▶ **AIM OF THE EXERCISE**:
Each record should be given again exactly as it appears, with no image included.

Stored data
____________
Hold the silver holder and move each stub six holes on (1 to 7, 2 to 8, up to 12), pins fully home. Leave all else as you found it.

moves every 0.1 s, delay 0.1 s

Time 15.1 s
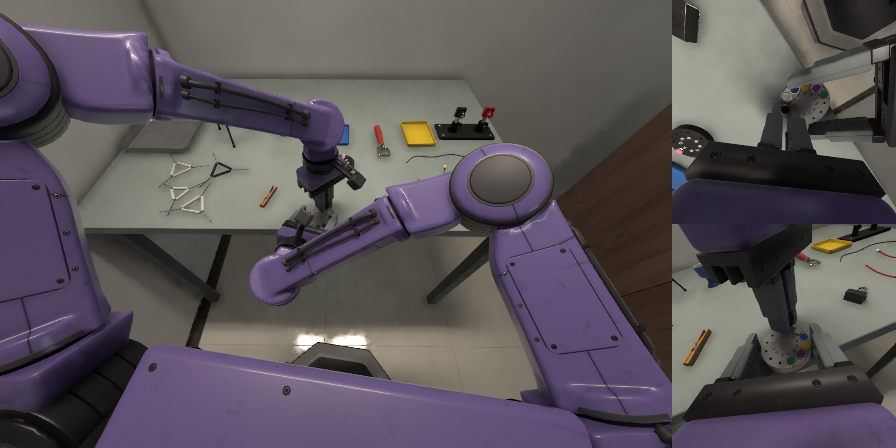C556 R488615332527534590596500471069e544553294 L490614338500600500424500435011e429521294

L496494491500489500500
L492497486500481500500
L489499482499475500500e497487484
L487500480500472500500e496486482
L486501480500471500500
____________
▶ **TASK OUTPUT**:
Hold the silver holder and move each stub six holes on (1 to 7, 2 to 8, up to 12), pins fully home. Leave all else as you found it.

moves every 0.1 s, delay 0.1 s

Time 15.1 s
C556 R488615332527534590596500471069e544553294 L490614338500600500424500435011e429521294

L496494491500489500500
L492497486500481500500
L489499482499475500500e497487484
L487500480500472500500e496486482
L486501480500471500500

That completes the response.